Wakan konkōbun (和漢混淆文) is a Japanese writing style which uses a mix of Japanese and Chinese writing styles that intermingles Japanese and Chinese character readings, grammar, and lexical styles. It came from the practice of using marks, added to Chinese characters, to indicate the order in which to read them for Japanese speakers. Wakan Konkō Bun was often written in Hiragana and derived from Japanese reading conventions for classical Chinese. Wakan Konkō Bun shows that the development of written Japanese is inseparable from the use of literary Chinese. It can be considered a transition style between pure kanbun and modern Japanese.

==Works using Wakan Konkō Bun==
Many classical works use Wakan Konkō Bun. Many of these originated in the Heian period or after.

Collection of Tales of a Time now Past (今昔物語, Konjaku Monogatari) is one of them. Collection of Tales from a Time now Past is a collection of 1039 Setsuwa compiled in the early 12th century during the Heian Period. These stories are not presented as though they were being spoken by a narrator, but rather as transmissions of stories that have been heard, passed down, and recorded.

The Tale of the Heike (平家物語, Heike Monogatari) also used the wakan konkō-bun writing style, as it contains Chinese literary influence from the Wakan Rōeishū poetry collection.

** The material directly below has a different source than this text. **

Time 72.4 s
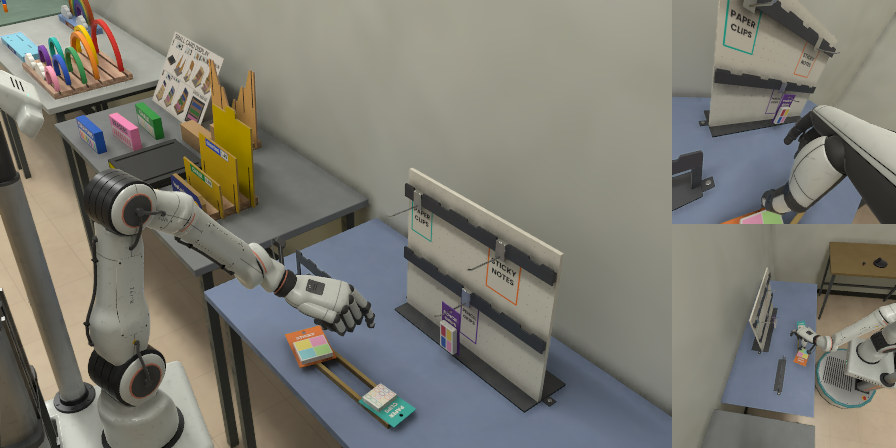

The Tale of the Heike is an epic account of the wars between the Minamoto and Taira clans at the end of the 12th Century. The use of Wakan Konkō Bun has been credited for helping achieve the intensity of the battles found within The Tale of the Heike.

Not all works written in Wakan Konkō Bun are from the Heian period. "Destiny" by Koda Rohan was written in 1919 using Wakan Konkō Bun.